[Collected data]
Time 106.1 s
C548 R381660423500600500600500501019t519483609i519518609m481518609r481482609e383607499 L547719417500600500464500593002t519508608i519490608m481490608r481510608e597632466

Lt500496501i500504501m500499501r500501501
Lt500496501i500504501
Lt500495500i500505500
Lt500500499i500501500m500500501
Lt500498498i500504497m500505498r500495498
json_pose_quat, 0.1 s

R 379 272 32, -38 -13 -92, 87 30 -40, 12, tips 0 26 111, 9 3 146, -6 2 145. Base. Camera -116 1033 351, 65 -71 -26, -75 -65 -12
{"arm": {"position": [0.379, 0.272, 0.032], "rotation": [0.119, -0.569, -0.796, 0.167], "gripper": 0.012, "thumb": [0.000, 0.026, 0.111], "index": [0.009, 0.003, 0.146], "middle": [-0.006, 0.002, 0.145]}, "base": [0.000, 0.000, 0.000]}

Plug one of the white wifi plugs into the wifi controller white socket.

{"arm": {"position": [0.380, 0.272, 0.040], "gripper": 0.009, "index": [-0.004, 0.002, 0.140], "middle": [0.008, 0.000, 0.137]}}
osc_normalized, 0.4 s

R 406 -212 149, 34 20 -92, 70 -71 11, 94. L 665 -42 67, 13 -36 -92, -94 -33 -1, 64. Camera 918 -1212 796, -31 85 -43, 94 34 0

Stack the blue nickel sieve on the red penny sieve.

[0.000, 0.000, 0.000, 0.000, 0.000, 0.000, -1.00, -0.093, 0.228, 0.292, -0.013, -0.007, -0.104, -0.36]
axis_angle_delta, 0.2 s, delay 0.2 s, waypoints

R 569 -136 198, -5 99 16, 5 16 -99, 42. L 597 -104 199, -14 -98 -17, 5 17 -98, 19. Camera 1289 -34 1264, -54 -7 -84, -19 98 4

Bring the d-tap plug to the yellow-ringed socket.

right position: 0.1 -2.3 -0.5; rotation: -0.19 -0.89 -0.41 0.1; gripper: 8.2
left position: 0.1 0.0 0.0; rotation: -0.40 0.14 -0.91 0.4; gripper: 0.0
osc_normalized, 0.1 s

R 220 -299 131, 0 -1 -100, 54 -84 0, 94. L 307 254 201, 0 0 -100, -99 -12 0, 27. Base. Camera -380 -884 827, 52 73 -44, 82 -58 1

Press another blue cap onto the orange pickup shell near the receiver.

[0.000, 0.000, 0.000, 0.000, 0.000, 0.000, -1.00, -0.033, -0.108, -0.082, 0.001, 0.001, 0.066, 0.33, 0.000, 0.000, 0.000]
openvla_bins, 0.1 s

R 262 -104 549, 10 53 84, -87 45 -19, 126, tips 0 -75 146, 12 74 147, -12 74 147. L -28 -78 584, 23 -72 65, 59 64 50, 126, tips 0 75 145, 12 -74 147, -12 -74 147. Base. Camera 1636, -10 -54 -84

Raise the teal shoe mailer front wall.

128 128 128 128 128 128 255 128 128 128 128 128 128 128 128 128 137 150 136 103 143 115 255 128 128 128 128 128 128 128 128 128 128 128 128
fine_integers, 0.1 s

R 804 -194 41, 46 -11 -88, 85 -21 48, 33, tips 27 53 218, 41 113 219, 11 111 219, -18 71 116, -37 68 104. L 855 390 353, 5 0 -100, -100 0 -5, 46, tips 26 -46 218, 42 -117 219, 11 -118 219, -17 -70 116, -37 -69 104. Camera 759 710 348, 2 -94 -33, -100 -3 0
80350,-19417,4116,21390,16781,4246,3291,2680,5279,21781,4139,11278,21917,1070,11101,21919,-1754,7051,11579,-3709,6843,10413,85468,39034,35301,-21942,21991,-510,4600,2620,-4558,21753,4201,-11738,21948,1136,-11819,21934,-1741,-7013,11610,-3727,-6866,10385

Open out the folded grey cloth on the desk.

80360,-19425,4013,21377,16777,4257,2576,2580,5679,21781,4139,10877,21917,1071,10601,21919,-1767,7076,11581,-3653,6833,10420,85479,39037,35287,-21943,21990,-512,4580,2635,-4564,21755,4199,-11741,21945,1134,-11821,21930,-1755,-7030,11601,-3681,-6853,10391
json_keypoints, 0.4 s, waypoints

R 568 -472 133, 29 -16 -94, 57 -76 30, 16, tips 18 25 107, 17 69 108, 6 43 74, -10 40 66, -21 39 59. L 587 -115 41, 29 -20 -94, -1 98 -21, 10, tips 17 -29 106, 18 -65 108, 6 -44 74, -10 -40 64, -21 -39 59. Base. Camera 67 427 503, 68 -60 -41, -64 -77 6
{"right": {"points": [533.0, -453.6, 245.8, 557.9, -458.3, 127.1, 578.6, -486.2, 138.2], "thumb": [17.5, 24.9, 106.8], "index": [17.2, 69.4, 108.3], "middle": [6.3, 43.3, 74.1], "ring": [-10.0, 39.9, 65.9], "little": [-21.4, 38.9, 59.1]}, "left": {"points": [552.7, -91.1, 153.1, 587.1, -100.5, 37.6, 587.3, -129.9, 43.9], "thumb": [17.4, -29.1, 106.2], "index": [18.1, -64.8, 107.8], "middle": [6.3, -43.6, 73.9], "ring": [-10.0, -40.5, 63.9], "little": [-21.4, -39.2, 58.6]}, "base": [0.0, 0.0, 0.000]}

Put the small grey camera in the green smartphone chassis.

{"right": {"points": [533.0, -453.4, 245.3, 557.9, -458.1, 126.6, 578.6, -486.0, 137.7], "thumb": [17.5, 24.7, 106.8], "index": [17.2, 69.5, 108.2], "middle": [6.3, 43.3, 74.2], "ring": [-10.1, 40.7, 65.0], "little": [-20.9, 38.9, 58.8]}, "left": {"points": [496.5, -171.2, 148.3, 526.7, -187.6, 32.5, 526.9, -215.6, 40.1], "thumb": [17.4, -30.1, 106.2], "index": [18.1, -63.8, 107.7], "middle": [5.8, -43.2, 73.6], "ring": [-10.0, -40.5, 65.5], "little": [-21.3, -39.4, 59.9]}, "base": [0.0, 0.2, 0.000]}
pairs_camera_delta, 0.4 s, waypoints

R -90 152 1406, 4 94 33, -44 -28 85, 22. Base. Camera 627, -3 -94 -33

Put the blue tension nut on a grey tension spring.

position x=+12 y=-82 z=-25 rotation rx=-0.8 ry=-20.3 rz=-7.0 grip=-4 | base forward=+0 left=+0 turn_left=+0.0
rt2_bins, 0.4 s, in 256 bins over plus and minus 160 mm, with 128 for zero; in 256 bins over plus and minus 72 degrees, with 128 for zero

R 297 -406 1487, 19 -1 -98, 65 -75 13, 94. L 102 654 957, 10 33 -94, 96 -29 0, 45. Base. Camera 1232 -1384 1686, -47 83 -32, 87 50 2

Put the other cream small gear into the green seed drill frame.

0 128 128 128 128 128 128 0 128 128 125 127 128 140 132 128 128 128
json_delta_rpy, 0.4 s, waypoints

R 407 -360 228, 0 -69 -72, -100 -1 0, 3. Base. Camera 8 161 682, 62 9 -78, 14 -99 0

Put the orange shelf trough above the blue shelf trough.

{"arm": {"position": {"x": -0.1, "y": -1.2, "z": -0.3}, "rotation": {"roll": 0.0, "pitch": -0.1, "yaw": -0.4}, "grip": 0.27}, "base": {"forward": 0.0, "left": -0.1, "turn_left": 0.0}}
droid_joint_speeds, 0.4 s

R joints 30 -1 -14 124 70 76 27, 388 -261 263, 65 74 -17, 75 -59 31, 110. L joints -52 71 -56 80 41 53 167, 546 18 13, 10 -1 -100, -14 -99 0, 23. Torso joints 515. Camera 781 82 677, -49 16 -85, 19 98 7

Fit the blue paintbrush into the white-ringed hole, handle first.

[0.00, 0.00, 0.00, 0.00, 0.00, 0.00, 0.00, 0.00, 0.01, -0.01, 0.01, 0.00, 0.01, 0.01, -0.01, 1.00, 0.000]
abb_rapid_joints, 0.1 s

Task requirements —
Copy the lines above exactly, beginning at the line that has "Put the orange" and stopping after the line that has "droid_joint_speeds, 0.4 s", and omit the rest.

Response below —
Put the orange shelf trough above the blue shelf trough.

{"arm": {"position": {"x": -0.1, "y": -1.2, "z": -0.3}, "rotation": {"roll": 0.0, "pitch": -0.1, "yaw": -0.4}, "grip": 0.27}, "base": {"forward": 0.0, "left": -0.1, "turn_left": 0.0}}
droid_joint_speeds, 0.4 s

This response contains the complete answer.